The atmosphere of decay heightened sensitivities to a foreign presence. “Most of our interlocutors assumed we were CIA and explicitly said so, often at times in print and media,” McFaul said. Even the catering at center events became a point of contention. For most visitors, free food and drink was a welcome sign of generosity. Yet if the provisions seemed too generous, some would be offended by what they saw as an ostentatious and condescending display of American wealth.

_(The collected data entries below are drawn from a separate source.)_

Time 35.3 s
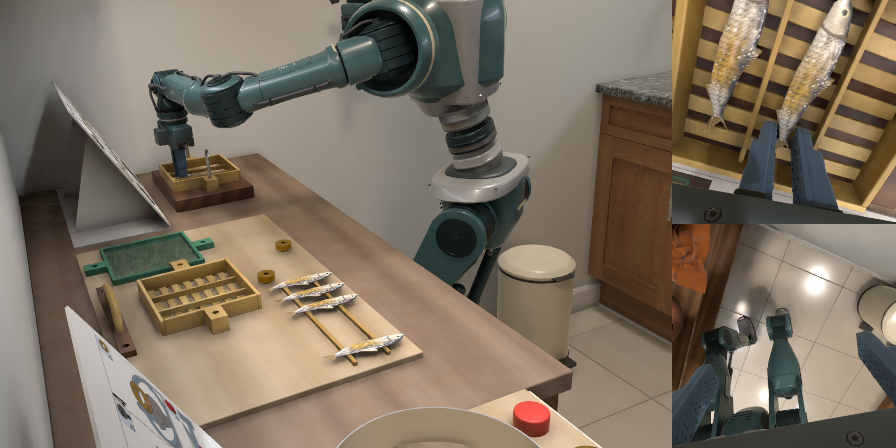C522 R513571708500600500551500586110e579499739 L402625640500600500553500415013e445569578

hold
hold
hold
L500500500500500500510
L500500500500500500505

“An Independence of Mind” From the outset, the Moscow Center sought to hire associates capable of working together closely with their Washington counterparts and demonstrate a clear sense of intellectual candor and freedom. Two of the center’s earliest hires turned out to be its most successful. Dmitri Trenin has been part of the center since its inception and now serves as its director. He retired from the Russian Army in 1993, shortly after serving as a senior research fellow at the NATO Defense College in Rome, the first Warsaw Pact officer to do so. Lilia Shevtsova joined the Moscow Center in 1994. Previously, she had served as deputy director of the Moscow Institute of International Economic and Political Studies, an affiliate of the Russian Academy of Sciences. Both Trenin and Shevtsova had “an unmistakable independence of mind and that’s what we were looking for most,” explained Sestanovich. Trenin recalled the enthusiasm that animated the center in its early years. “It was seen by people on both sides as an adventure,” he said. “Human relationships were struck . . . and they were extremely durable.”